I wrote Scott a rambling thank you note/love letter and added at the end of it, “People who have hallucinations after operations sometimes don’t seem to come all the way back. Part of them gets lost. The hallucination can be at least as good, as powerful and compelling and meaningful, as real life. Especially since real life is as a patient, the victim of a disease. The hallucination is so engrossing that they don’t want to leave it behind. I’m afraid that will happen with me.”
Scott had gone off duty by the time I finished writing. I spent a very bad night in the recovery ward. People were waxing the floor, cleaning the walls. The nurses were slow to respond. Being awake was a nightmare.
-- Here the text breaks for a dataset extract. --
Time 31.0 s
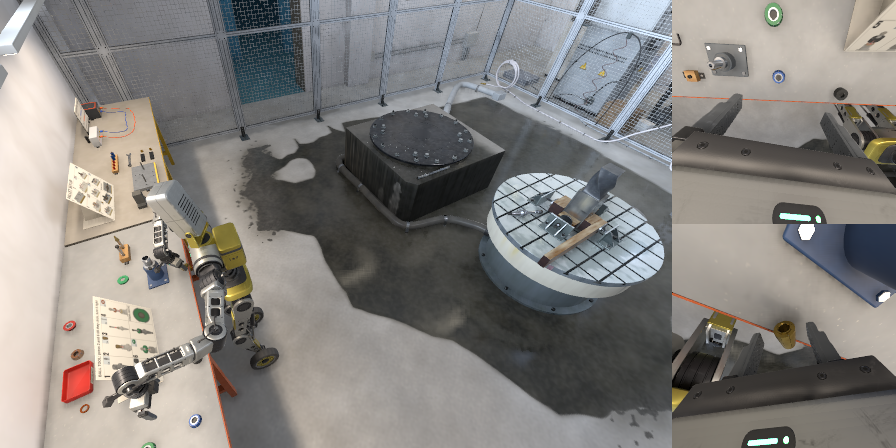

Then McGittrick was with me. “You’re not supposed to talk about what I’ve told you, asshole,” he said. “That other time, you wrote that book about the world where people dying of cancer could become gods. But you made it science fiction and anyway nobody read it so that was okay.
“That young nurse who thinks he’s so tough? ‘We have you now and we’re not letting go,’ he says. When his time comes he will be ours and he won’t even know it’s happened.”
“What’s the point of all this?” I asked.
“You know how people when dying feel themselves drawn toward some kind of glowing light? They find it comforting. Well those globes floating in the flickering brain, the warm light of death and the promise of peace is you and all the other assholes hooked up to machines, each contributing his or her little bit. Last night you were part of the light dying souls were drawn toward. That’s one of the things we do.”
“Why an old cop, why not an angel with a fiery sword?”
“You don’t believe in angels. You have a thing for the law. Your kind usually shows that by being bad and getting caught. The cuffs go on and you swoon. You were too bright to get a criminal record. Our reports say you have promise.”